The distance at which the seabird is released =  $5150 \text{km}$

The value of distance in km can be converted in m using, 

  $$\begin{gathered} 1 \text{km}=1000 \text{m} \\ \text{5150} \text{km}=\text{5150}\times \text{1000 m}=5150000 \text{m} \end{gathered}$$

Time taken by the seabird to return to its nest = 13.5 days

 Since,

  $$\begin{gathered} \text{1day}=\text{24} \text{hrs} \\ \text{1hr}=\text{3600} \text{s } \end{gathered}$$

 $$\begin{gathered} \text{13.5} \text{days}=\text{13.5} \text{days}\times \left(\frac{\text{24} \text{hrs}}{1 \text{day}}\right)\times \left(\frac{3600 \text{s}}{1 \text{hr}}\right) \\ =1166400 \text{s} \end{gathered}$$

The average velocity of the seabird can be expressed as,

$v_{avg}=\frac{d}{t}$ ……………………….(i)

Where, d and t are the displacement and time, respectively.

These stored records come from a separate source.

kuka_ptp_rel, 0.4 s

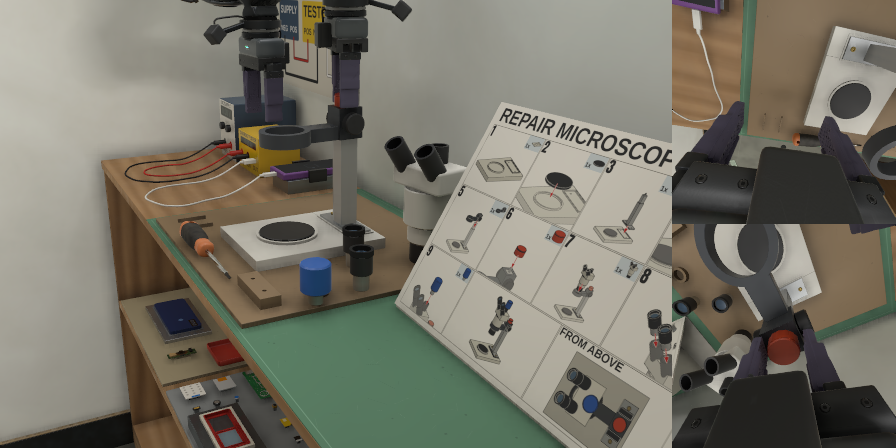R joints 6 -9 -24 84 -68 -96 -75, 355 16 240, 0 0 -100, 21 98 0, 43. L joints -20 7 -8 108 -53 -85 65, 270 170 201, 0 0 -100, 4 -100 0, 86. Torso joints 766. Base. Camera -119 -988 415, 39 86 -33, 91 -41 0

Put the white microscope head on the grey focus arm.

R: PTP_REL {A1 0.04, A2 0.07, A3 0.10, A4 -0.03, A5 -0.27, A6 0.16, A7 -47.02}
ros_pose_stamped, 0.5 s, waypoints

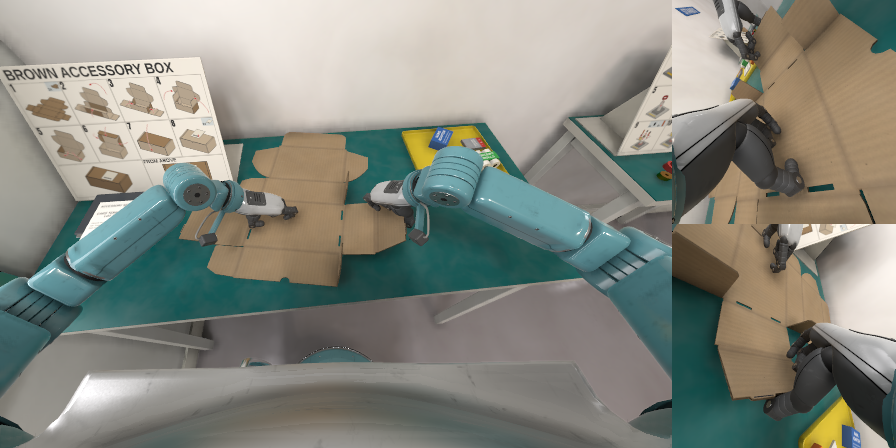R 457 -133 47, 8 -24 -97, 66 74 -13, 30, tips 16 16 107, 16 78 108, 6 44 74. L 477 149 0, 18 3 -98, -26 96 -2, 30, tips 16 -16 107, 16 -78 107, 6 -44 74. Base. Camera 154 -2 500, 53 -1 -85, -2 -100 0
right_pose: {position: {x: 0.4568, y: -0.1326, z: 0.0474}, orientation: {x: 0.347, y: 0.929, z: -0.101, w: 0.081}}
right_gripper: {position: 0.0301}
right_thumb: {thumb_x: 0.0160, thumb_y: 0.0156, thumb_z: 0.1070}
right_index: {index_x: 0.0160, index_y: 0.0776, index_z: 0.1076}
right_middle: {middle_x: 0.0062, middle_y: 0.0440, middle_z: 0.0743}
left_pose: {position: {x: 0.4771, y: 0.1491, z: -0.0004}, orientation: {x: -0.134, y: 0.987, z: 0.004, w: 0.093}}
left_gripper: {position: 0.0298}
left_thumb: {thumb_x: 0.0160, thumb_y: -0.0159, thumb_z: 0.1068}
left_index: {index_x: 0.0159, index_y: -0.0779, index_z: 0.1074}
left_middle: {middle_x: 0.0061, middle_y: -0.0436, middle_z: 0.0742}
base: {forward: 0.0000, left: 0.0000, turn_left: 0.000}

Substituting the given values in the equation (i) for the return flight, 

 $\begin{array}{rcl}{v}_{avg}^{return}& =& \frac{5150000m}{1166400s}\\ & =& 4.42m/s\end{array}$

Thus, the average velocity in the return flight is $4.42 m/s$

As, the seabird has returned to the same place from where she has started, the total displacement of the bird is zero. Therefore, substituting the values in equation (i) will give the average velocity during trip,

 $\begin{array}{rcl}{v}_{avg}^{trip}& =& \frac{0m}{ts}\\ & =& 0m/s\end{array}$

Thus, the average velocity for the whole trip is  $0m/s$.